С учетом интерсубъективности ситуация представляется совершенно по-иному. Во-первых, сам философ, несмотря на усилия по выработке объективного взгляда на общественную жизнь, не в состоянии отключиться от своей субъективности в абсолютной степени - всегда существует вероятность того, что в разработанный проект обществен­ного переустройства может вкрасться ошибка. Во-вторых, глобальные социальные проекты, независимо от того, к чему стремятся их авторы, на деле лишают людей права на проявление своей субъективности. Такие проекты «решают за других», а значит, рассматривают других лишь в роли послушных винтиков, чье поведение предсказуемо, вычисляемо, т.е. программируемо. Поэтому мотив отказа от «логики проекта» связан также и с признанием важности морального значения личности, с признанием за ней права на свободу. По словам Ж.-П. Сартра, «я не могу быть уверен, что товарищи по борьбе продолжат мою работу после моей смерти, чтобы довести ее до максимального совершенства, поскольку эти люди свободны и завтра будут сами решать, чем должен быть человек». Следует подчеркнуть: речь идет о принципиальной невозможности перепоручить себя другому. Признав, что все мы такие разные и, более того, готовы отстаивать право оставаться самими собой самым решительным образом, мы должны осознать всю важность встающего перед нами вопроса: как жить вместе?

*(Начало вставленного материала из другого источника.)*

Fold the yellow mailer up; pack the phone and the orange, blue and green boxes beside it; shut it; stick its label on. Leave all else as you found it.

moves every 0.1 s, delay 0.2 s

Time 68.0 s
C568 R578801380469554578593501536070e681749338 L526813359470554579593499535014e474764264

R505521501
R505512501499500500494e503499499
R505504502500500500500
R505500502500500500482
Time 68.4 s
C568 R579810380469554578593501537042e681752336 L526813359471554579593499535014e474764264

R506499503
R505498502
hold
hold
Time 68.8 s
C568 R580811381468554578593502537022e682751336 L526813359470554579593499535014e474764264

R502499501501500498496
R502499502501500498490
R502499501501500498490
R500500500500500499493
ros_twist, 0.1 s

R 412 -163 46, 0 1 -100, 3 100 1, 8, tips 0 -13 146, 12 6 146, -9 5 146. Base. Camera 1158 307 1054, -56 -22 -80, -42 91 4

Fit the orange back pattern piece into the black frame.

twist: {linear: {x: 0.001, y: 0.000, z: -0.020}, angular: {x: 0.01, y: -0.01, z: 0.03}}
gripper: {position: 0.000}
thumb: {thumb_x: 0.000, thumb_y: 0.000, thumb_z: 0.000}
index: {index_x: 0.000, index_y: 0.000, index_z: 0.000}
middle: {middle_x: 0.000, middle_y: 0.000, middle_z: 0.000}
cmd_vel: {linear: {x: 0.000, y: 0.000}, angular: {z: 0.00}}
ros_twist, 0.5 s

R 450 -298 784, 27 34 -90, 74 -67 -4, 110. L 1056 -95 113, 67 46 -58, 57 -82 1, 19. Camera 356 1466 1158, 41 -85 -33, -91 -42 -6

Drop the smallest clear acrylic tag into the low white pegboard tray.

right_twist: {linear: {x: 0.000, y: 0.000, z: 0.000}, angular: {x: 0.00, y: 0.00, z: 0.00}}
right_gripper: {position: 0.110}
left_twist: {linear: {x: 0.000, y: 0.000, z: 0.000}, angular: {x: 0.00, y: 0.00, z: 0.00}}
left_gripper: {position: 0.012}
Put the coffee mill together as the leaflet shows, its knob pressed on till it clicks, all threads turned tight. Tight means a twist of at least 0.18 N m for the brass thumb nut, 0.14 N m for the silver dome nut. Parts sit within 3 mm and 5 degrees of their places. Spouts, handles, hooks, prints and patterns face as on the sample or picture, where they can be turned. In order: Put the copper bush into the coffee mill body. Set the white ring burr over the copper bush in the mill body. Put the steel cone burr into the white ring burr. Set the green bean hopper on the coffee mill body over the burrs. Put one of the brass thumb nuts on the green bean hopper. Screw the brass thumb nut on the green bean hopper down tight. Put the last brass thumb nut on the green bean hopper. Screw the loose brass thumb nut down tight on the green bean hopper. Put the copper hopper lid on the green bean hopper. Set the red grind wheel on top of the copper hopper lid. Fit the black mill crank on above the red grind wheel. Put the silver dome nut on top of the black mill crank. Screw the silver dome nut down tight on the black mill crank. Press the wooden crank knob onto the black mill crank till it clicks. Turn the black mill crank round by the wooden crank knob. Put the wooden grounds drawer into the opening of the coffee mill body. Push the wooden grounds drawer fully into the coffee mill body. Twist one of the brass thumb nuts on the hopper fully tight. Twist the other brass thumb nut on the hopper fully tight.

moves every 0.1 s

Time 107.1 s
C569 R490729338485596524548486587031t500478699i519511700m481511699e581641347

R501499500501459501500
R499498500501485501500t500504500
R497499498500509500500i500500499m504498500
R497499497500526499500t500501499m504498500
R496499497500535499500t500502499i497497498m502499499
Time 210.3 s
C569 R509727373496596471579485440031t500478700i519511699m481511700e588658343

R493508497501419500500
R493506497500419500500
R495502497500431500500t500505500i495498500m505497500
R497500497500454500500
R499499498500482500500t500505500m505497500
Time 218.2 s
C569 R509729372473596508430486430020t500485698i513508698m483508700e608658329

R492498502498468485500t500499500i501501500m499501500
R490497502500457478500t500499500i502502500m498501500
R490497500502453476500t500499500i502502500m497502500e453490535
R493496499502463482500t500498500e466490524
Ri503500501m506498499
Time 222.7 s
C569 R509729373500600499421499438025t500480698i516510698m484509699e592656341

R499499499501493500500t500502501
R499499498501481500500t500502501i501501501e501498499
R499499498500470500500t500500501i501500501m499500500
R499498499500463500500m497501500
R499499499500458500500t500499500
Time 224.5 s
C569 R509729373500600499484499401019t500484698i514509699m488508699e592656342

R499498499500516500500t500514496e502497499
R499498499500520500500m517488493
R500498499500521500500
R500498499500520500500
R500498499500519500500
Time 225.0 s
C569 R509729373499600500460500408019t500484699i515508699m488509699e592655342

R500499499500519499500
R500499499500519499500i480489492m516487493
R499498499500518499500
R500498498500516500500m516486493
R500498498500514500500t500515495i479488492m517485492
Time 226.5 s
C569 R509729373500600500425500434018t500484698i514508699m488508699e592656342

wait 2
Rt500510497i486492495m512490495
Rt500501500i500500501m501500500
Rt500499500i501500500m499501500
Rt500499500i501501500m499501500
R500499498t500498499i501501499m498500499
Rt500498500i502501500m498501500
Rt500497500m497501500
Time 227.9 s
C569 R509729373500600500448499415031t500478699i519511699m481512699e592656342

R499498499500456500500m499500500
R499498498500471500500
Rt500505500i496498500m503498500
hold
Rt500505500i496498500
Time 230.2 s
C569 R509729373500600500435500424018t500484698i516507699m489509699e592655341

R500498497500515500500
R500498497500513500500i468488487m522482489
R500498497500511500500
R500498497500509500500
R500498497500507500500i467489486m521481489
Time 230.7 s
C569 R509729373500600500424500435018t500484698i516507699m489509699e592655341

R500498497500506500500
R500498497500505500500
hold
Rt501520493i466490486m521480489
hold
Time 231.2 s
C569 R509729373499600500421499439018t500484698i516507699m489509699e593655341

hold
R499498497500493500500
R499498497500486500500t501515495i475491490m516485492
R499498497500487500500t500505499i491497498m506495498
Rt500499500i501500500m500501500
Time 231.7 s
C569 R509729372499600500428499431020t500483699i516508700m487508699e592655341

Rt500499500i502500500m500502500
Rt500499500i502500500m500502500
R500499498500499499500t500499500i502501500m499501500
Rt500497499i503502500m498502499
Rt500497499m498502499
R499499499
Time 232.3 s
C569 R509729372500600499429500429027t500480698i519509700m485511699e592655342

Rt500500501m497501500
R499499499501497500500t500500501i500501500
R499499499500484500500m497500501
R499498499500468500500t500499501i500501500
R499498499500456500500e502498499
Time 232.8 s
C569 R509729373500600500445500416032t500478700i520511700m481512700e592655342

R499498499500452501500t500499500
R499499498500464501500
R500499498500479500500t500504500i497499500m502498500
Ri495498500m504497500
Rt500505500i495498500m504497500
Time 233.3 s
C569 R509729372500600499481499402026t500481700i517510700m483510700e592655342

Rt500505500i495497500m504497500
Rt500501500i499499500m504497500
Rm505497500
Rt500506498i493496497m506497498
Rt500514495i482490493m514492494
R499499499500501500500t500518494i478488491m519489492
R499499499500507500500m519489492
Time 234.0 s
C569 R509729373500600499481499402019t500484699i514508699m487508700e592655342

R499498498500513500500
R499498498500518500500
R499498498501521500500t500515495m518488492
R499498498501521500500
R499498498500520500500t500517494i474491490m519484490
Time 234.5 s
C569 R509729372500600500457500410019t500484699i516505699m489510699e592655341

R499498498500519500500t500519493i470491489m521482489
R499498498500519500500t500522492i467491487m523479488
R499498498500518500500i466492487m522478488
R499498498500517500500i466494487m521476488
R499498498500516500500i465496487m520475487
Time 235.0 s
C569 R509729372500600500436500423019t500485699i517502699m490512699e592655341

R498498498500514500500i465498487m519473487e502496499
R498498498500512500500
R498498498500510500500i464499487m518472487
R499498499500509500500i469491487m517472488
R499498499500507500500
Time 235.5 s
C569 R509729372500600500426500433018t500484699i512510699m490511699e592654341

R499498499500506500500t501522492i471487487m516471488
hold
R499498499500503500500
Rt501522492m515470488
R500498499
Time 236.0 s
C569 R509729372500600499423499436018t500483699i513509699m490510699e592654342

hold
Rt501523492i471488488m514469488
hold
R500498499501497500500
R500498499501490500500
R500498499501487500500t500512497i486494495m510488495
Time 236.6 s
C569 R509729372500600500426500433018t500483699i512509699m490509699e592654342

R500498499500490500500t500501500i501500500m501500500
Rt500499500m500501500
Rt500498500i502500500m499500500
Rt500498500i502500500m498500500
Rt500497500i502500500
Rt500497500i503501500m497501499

В заключение о месте социальной философии внутри философского знания. Границы сегодняшних рассуждений на эти темы определены нашей возможностью (точнее: невозможностью) представить иной тип научного знания, существенно отличный от новоевропейского, в котором интегрируется современная социология, а равно другие типы и формы философствования. Большинство философских учений с глубокой древности до наших дней в конструировании собственной «метафизики» и «онтологии», «гносеологии» и «методологии», в трактовке действительности и ее познания исходили из «природы» как «реальности par exelenc», «реальности по преимуществу». Действительность общества и социальное познание интерпретировались как частный случай, как факультатитвная «надстройка». Таким было и место социальной философии в классической (в этом и только в этом смысле «натуралистической») философской парадигме, в которой фундаментальные философские категории содержательно ориентировались преимущественно на «образец» реальности в форме «природы» и ее познания. Важно видеть то, что речь идет именно о фундаментальных философских категориях, а не только о всем известном ориентированном на естествознание методологическом «идеале научности». Сформировавшийся в прошлом веке дуализм «наук о природе» и «наук о духе» оказался временным компромиссом в первую очередь именно по причине его явно выраженного «методологизма». ХХ век представил первые попытки выдвинуть в центр философских конструкций «онтологию и гносеологию человеческого бытия» главным образом в его экзистенциально-антропологическом измерении. В принципе возможно существование и такого типа «социоцентричной» и «историоцентричной» философии, основанием которой является общественно-историческая реальность, а природа (в отношении к ней и в ее познании) предстает всего лишь как ее «предел» и «частный случай». При таком подходе первичной и универсальной, а отчасти и «единственной» «онтологической» реальностью оказывается процесс общественно-исторической жизни человечества, а все иные существующие и возможные «реальности»: «собственно социальные», «антропологические», «культурные», «психологические» (как это некогда полагал и Н.А. Бердяев, хотя в ином контексте и с иными целями) и даже «природная» реальность, поскольку она предстает в отношении к «исторической», - это лишь аналитически вычленяемые и существующие внутри нее и на ее основе.